Mensagens do Signal. Buscas por Pokémon. Venda de ingressos para a aguardada nova turnê La Oreja de Van Gogh. Até mesmo as camas inteligentes da Eight Sleep, que se inclinaram e começaram a torrar os clientes vivos. Os serviços e aplicativos de mais de 2 mil empresas em todo o mundo foram afetados na segunda-feira por uma interrupção na Amazon Web Services (AWS), a nuvem da Amazon e o ponto mais importante nos esgotos da internet. De acordo com o site Downdetector, que monitora a atividade na web, até 8,1 milhões de reclamações de usuários em todo o mundo foram registradas em poucas horas.
Muitos dos serviços inativos foram restaurados após algumas horas, mas alguns continuaram apresentando problemas ao longo do dia. Na noite de segunda-feira, a Amazon afirmou que a AWS havia retornado às operações normais. A questão agora, dizem os especialistas, é até que ponto a infraestrutura global da internet se tornou excessivamente dependente de alguns provedores de serviços em nuvem e se existe uma solução.
O caos começou às 3h11, horário do leste (EST) nos Estados Unidos; 9h11, horário da Península Espanhola (CST). Naquela época, uma região de nuvem da Amazon — US-EAST-1 (Norte da Virgínia) — registrou suas primeiras interrupções: aumento de latência, erros de conexão e uma falha na resolução de nomes de domínio (DNS), que permite que você visite um site quando digita seu endereço no navegador. As interrupções afetaram milhares de plataformas, jogos, aplicativos e sistemas (Snapchat, Fortnite, Duolingo, Canva, Alexa, etc.) que dependem da AWS. A causa raiz foi uma falha na resolução de DNS dos pontos de acesso ao DynamoDB, um banco de dados interno do qual dependem vários serviços da AWS. Embora esse problema tenha sido resolvido em poucas horas, a dependência fez com que muitos serviços parassem de funcionar corretamente, acumulando falhas em cadeia que levaram muitas horas para serem totalmente mitigadas. A Amazon se recusou a fornecer mais detalhes.
“Vamos pensar na nuvem da Amazon Web Services como uma rede de rodovias usada por milhares de usuários simultâneos todos os dias [neste caso, empresas]”, reflete Hervé Lambert, gerente global de operações de consumo da Panda Security. “Quando uma das principais saídas dessas rodovias é interrompida, isso não afeta apenas um veículo, mas todos aqueles que precisam usar essa saída e, portanto, engarrafamentos se formam em sucessão. Foi mais ou menos isso que aconteceu quando a AWS caiu”, explica.
Mas o que é a AWS e por que ela é tão importante para tantos aplicativos e serviços? A Amazon Web Services é a principal provedora de nuvem do mundo. A Amazon não é a única nesse mercado; Google e Microsoft também têm suas próprias nuvens. Mas ela é a mais importante: 70 milhões de sites usam a AWS, de acordo com a Built With.

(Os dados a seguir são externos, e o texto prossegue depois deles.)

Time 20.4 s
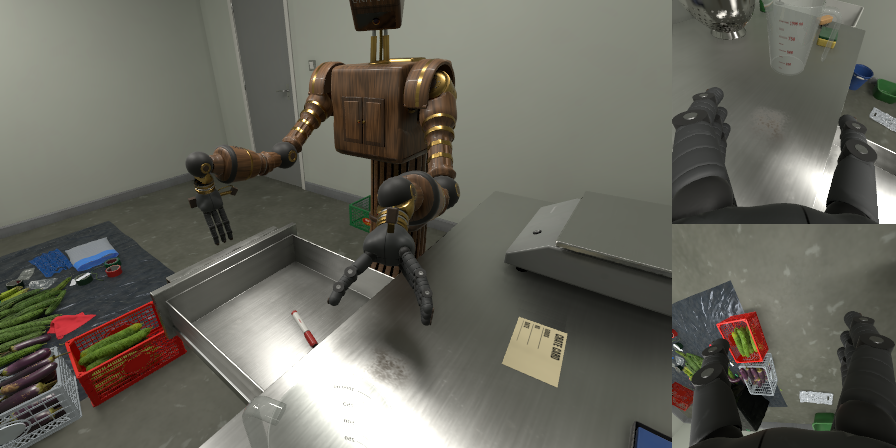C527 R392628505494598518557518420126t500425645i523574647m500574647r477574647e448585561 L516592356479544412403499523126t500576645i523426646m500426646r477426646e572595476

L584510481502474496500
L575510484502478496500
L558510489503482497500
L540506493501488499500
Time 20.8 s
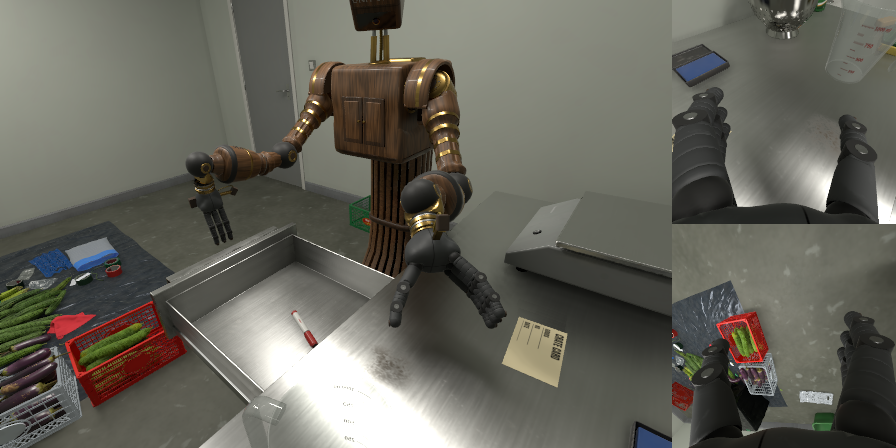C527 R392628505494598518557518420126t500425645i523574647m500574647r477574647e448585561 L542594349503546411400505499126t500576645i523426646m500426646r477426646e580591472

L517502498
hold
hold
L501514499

A Amazon lançou sua nuvem em 2006, mudando radicalmente a internet. O que a empresa fez foi oferecer infraestrutura sob demanda para empresas e governos. Basicamente, ela colocou suas máquinas para trabalhar para que aplicativos, sites e serviços online pudessem funcionar sem que cada empresa precisasse de seus próprios servidores físicos. Hoje, a maioria das empresas de internet usa nuvens como a da Amazon por razões de custo, flexibilidade, manutenção e segurança; caso contrário, teriam que comprar servidores físicos e tudo o que isso implica — rede, licenças de software, manutenção, equipe, etc. Então, esse modelo se consolidou, e a nuvem é um dos grandes negócios do século XXI: até 2024, o mercado global de computação em nuvem atingirá aproximadamente US$ 752 bilhões em receita, de acordo com estimativas da Grand View Research.
Mas a interrupção de segunda-feira demonstra uma dependência quase global de um punhado de empresas, e em particular da região da Costa Leste dos EUA — onde muitos desses serviços são hospedados — muitos serviços e aplicativos dependem exclusivamente de uma única nuvem e, quando isso falha, o que poderia ser uma força (permitir que seu negócio seja gerenciado por um especialista) se torna uma fraqueza brutal.
“Precisamos distribuir onde nossos dados são hospedados, e podemos conseguir isso usando vários provedores de nuvem. Google e Microsoft oferecem alternativas e, sempre que possível, as empresas devem implementar sistemas de segurança com outros provedores. No entanto, isso é caro e nem sempre viável; além disso, não funciona para todos”, explica Jake Moore, especialista da empresa internacional de segurança cibernética ESET.
“Uma das vulnerabilidades mais críticas que observamos no uso desse tipo de hiperprovedor são os componentes comuns que todos eles compartilham. Se o componente que controla, por exemplo, o acesso falhar, toda a internet pode cair de uma só vez”, concorda Lambert. Mas o problema não decorre apenas do uso de um único provedor; também decorre da dependência de uma única região. “A concentração regional é outro ponto a ser analisado. Muitas cargas de trabalho críticas estão concentradas em uma única região e, se essa região âncora falhar, todo o domínio do cliente cai”, afirma este especialista da Panda Security, que resume: “A internet está operando com poucos gerentes centrais e muitas funções críticas estão concentradas em pouquíssimos operadores que regulam a vida digital. E se um desses provedores falhar, uma falha em cascata como a que vivenciamos na segunda-feira pode ocorrer.”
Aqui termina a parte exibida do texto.